Replace the enter once more with “+- “It is a string” # It is a remark!n */” and run this system:
TokenType.PLUS TokenType.MINUS TokenType.STRING TokenType.NEWLINE TokenType.ASTERISK TokenType.SLASH TokenType.NEWLINE
Transferring proper alongside to numbers. Our language defines a quantity as a number of digits (0-9) adopted by an optionally available decimal level that should be adopted by not less than one digit. So 48 and three.14 are allowed however .9 and 1. will not be allowed. We are going to use the peek operate once more to look forward one character. Just like the string token, we maintain monitor of the beginning and finish factors of the numbers in order that we are able to set the token’s textual content to the precise quantity.
elif self.curChar.isdigit(): # Main character is a digit, so this should be a quantity. # Get all consecutive digits and decimal if there may be one. startPos = self.curPos whereas self.peek().isdigit(): self.nextChar() if self.peek() == '.': # Decimal! self.nextChar() # Will need to have not less than one digit after decimal. if not self.peek().isdigit(): # Error! self.abort("Unlawful character in quantity.") whereas self.peek().isdigit(): self.nextChar() tokText = self.supply[startPos : self.curPos + 1] # Get the substring. token = Token(tokText, TokenType.NUMBER)
Check it out with the enter “+-123 9.8654*/” and it is best to see:
TokenType.PLUS TokenType.MINUS TokenType.NUMBER TokenType.NUMBER TokenType.ASTERISK TokenType.SLASH TokenType.NEWLINE
Nice, we’re virtually achieved with the lexer!

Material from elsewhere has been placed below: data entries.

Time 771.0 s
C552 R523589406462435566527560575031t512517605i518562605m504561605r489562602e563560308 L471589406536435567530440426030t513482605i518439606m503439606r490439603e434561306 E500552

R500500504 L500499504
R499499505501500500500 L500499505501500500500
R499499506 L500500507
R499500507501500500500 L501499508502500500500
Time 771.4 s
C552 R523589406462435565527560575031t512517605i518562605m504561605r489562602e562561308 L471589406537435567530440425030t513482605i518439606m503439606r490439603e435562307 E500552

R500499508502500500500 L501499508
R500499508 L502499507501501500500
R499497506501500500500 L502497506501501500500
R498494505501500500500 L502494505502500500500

The final huge factor is to deal with identifiers and key phrases. The foundations for an identifier is something that begins with a alphabetic characters adopted by zero or extra alphanumeric characters. However earlier than we name it a TokenType.IDENT, we now have to ensure it is not certainly one of our key phrases. Add this to getToken:
elif self.curChar.isalpha(): # Main character is a letter, so this should be an identifier or a key phrase. # Get all consecutive alpha numeric characters. startPos = self.curPos whereas self.peek().isalnum(): self.nextChar() # Verify if the token is within the record of key phrases. tokText = self.supply[startPos : self.curPos + 1] # Get the substring. key phrase = Token.checkIfKeyword(tokText) if key phrase == None: # Identifier token = Token(tokText, TokenType.IDENT) else: # Key phrase token = Token(tokText, key phrase)
Pretty much like the opposite tokens. However we have to outline checkIfKeyword within the Token class:
@staticmethod def checkIfKeyword(tokenText): for form in TokenType: # Depends on all key phrase enum values being 1XX. if form.title == tokenText and type.worth >= 100 and type.worth < 200: return form return None
This simply checks whether or not the token is within the record of key phrases, which we now have arbitrarily set to having 101-199 as their enum values.

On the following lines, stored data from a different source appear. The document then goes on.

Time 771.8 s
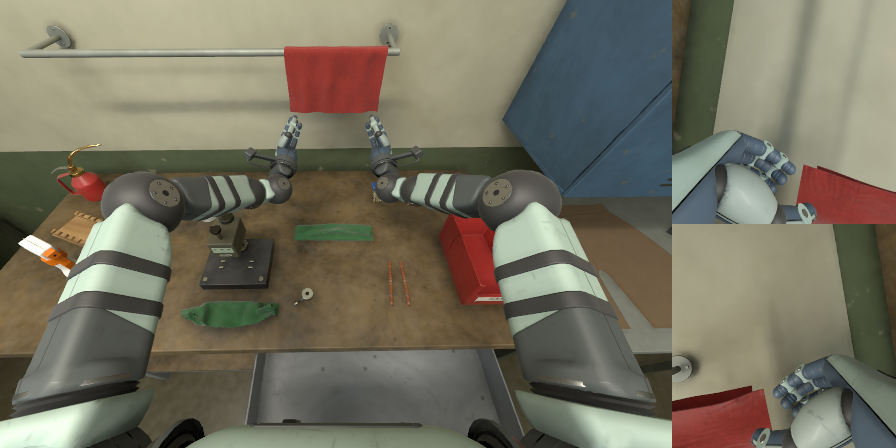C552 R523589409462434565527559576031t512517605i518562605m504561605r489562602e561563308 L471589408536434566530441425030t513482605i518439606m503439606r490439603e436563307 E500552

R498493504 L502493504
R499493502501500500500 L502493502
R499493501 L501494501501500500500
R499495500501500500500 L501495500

Alright, take a look at identifiers and key phrases with the enter string “IF+-123 foo*THEN/”
TokenType.IF TokenType.PLUS TokenType.MINUS TokenType.NUMBER TokenType.IDENT TokenType.ASTERISK TokenType.THEN TokenType.SLASH TokenType.NEWLINE
And what the output seems like from the terminal:
There we now have it. Our lexer can appropriately establish each token that our language wants! We’ve efficiently accomplished the primary module of our compiler.

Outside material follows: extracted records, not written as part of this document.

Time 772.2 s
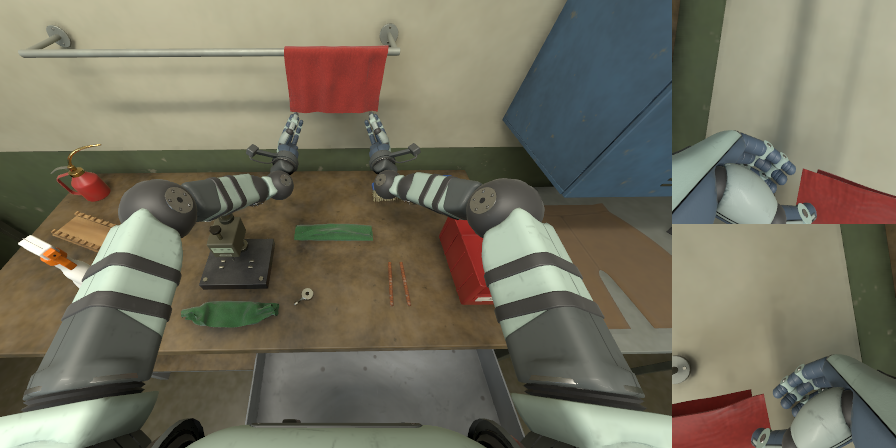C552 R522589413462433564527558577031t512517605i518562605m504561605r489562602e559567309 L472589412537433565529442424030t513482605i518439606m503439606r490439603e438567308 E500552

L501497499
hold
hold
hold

When you assume that is underwhelming, do not hand over but! I feel the lexer is definitely essentially the most tedious but least fascinating a part of compilers. Subsequent up we are going to parse the code, that’s make sure that the tokens are in an order that is sensible, after which we are going to emit code.
The supply code up to now will be present in its entirety within the Github repo.
Proceed on to part 2 of this tutorial. Different really useful studying:
There are Amazon affiliate hyperlinks on this web page.